H-1B Visa Denials at All-time High

Denial of work visas to employees of India’s largest IT services exporters has risen to an all-time high, according to data sourced from a US-based research foundation.

The country’s big four software services exporters — Tata Consultancy Services, Infosys, HCL Technologies and Wipro — have seen around half of their work visa applications rejected in the past year as the Donald Trump administration pushed for more employment and higher wages for American workers.

The visa denial rate for TCS has gone up from 6% in FY15 to 37% during the first quarter of FY19 (October-December 2018), according to a report by the National Foundation for American Policy (NFAP). NFAP sourced data from the US Citizenship and Immigration Services (USCIS) that follows a October-September financial year.

The denial percentage for Infosys has gone up to a whopping 57% in the first quarter of FY19 from 2% in FY15 while the number for HCL has increased to 43% from 2% in FY15.

Spike in Number of RFEs

In the case of Wipro, it has shot up to 62% from 7% in FY15, data from NFAP showed.

“The numbers have shot through the roof,” said Shivendra Singh, vice president of the global trade department at industry body Nasscom. The high (denial) rates and request for evidence (RFE) are impacting the ability of Indian companies to service clients in the key US market besides making it more expensive, he added.

TCS, Wipro, Infosys and HCL Tech declined comment on the issue.

Nasscom’s Singh said the industry grouping has been arguing strongly for the US to streamline the process so that “(Indian) IT companies continue to make the US economy more competitive by working with more than 75% of Fortune 500 companies, majority being American”. “We are getting highly impacted by this since the numbers have never ever been this high.
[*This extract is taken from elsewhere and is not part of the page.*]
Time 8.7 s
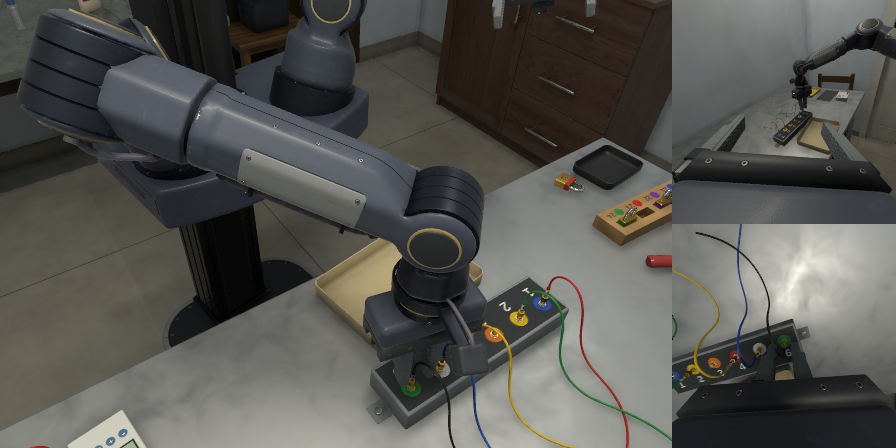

If the denial rate or RFEs are more, it increases the paperwork and there is more burden and more cost for companies,” he said.

New data released by USCIS also shows a spike in RFEs and visa denials. The petitions approved with RFEs for the first three quarters of fiscal 2019 was at 62.7% with an initial denial rate of 16.1%, a result of President Trump’s Buy American, Hire American executive order. In fiscal 2015, approval with RFEs was as high as 83.2%.

Rajiv S Khanna, managing attorney at law firm Immigration.com, said, “Rate of denials have gone up across the board in all legal immigration cases, especially (relating to) H-1B visas. The government has created an environment where the responses for the RFEs have increased from 30-50 pages to 600-1,000 pages for an H-1B case. It has increased its own burden of processing cases and that’s why cases are taking much longer to process than they used to.”

In April this year, Infosys said the rising attrition in its ranks was partially due to the sharp decline in H-1B visa approvals and said it had to come up with a “new value proposition” to help retain employees. Infosys’ attrition had climbed to over 18% on a standalone annualised basis at the end of March 2019, compared with 16.6% in the same period last year. Chief operating officer UB Pravin Rao said the company was seeing higher employee losses in the three-five year experience bracket in India and the two-three year experience bracket in the US for whom “the value proposition in the past has been on-site opportunities”.

The Trump administration’s executive order which seeks to create more employment and higher wages for American workers has resulted in increased scrutiny on non-immigrant visa applications and a far higher rate of denial, industry experts said. Even the percentage of L-1 applications approved after an RFE has dropped from 53% in 2015 to 50.7% in 2019. The L-1 is an intracompany transfer visa.